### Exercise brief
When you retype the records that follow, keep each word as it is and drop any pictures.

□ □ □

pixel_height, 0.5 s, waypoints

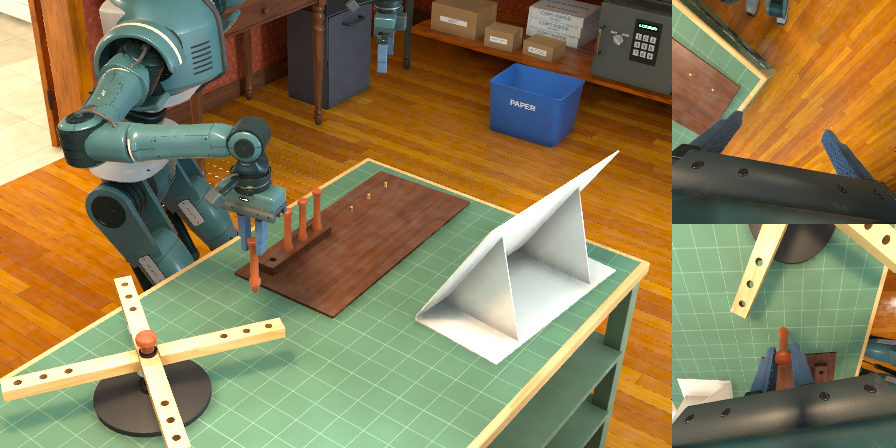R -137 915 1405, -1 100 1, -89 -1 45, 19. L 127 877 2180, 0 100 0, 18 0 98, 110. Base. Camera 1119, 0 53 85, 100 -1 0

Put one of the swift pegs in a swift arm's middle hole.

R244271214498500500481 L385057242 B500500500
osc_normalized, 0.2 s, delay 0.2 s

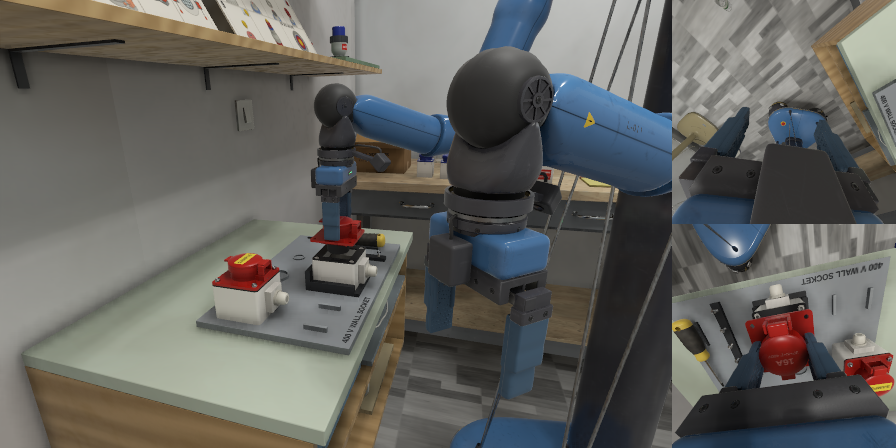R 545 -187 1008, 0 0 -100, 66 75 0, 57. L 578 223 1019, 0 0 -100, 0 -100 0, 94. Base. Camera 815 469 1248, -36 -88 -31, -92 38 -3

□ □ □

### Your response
pixel_height, 0.5 s, waypoints

R -137 915 1405, -1 100 1, -89 -1 45, 19. L 127 877 2180, 0 100 0, 18 0 98, 110. Base. Camera 1119, 0 53 85, 100 -1 0

Put one of the swift pegs in a swift arm's middle hole.

R244271214498500500481 L385057242 B500500500
osc_normalized, 0.2 s, delay 0.2 s

R 545 -187 1008, 0 0 -100, 66 75 0, 57. L 578 223 1019, 0 0 -100, 0 -100 0, 94. Base. Camera 815 469 1248, -36 -88 -31, -92 38 -3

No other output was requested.